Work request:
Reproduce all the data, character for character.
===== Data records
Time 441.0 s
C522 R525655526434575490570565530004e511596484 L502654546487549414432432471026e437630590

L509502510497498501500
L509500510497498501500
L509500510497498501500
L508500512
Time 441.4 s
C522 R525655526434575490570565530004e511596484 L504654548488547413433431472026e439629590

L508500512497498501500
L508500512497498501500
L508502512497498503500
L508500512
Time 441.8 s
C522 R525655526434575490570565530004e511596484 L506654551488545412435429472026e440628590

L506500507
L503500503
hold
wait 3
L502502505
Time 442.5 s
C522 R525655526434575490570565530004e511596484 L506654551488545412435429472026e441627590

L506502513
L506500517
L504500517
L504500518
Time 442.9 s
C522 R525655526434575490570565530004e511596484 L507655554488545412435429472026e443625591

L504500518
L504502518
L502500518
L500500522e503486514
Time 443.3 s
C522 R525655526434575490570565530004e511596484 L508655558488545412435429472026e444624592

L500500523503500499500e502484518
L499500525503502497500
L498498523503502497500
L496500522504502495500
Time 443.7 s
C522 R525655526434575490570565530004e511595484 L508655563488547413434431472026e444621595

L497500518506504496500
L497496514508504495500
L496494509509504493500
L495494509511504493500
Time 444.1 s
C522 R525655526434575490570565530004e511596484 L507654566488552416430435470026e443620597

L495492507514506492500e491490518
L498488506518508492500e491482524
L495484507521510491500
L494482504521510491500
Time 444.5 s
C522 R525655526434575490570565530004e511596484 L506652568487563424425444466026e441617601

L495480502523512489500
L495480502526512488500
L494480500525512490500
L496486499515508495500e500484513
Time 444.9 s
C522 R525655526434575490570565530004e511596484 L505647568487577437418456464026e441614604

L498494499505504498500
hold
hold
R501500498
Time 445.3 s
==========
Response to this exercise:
Time 441.0 s
C522 R525655526434575490570565530004e511596484 L502654546487549414432432471026e437630590

L509502510497498501500
L509500510497498501500
L509500510497498501500
L508500512
Time 441.4 s
C522 R525655526434575490570565530004e511596484 L504654548488547413433431472026e439629590

L508500512497498501500
L508500512497498501500
L508502512497498503500
L508500512
Time 441.8 s
C522 R525655526434575490570565530004e511596484 L506654551488545412435429472026e440628590

L506500507
L503500503
hold
wait 3
L502502505
Time 442.5 s
C522 R525655526434575490570565530004e511596484 L506654551488545412435429472026e441627590

L506502513
L506500517
L504500517
L504500518
Time 442.9 s
C522 R525655526434575490570565530004e511596484 L507655554488545412435429472026e443625591

L504500518
L504502518
L502500518
L500500522e503486514
Time 443.3 s
C522 R525655526434575490570565530004e511596484 L508655558488545412435429472026e444624592

L500500523503500499500e502484518
L499500525503502497500
L498498523503502497500
L496500522504502495500
Time 443.7 s
C522 R525655526434575490570565530004e511595484 L508655563488547413434431472026e444621595

L497500518506504496500
L497496514508504495500
L496494509509504493500
L495494509511504493500
Time 444.1 s
C522 R525655526434575490570565530004e511596484 L507654566488552416430435470026e443620597

L495492507514506492500e491490518
L498488506518508492500e491482524
L495484507521510491500
L494482504521510491500
Time 444.5 s
C522 R525655526434575490570565530004e511596484 L506652568487563424425444466026e441617601

L495480502523512489500
L495480502526512488500
L494480500525512490500
L496486499515508495500e500484513
Time 444.9 s
C522 R525655526434575490570565530004e511596484 L505647568487577437418456464026e441614604

L498494499505504498500
hold
hold
R501500498
Time 445.3 s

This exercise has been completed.